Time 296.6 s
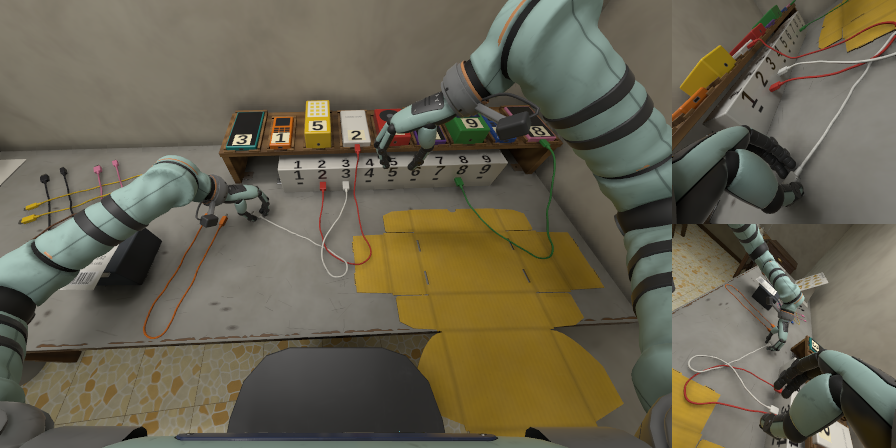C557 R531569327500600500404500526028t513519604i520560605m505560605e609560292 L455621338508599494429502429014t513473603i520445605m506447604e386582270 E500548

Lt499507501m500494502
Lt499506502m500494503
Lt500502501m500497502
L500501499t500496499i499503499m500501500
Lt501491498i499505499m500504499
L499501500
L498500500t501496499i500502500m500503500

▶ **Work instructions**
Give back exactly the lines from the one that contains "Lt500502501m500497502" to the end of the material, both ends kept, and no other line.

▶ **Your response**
Lt500502501m500497502
L500501499t500496499i499503499m500501500
Lt501491498i499505499m500504499
L499501500
L498500500t501496499i500502500m500503500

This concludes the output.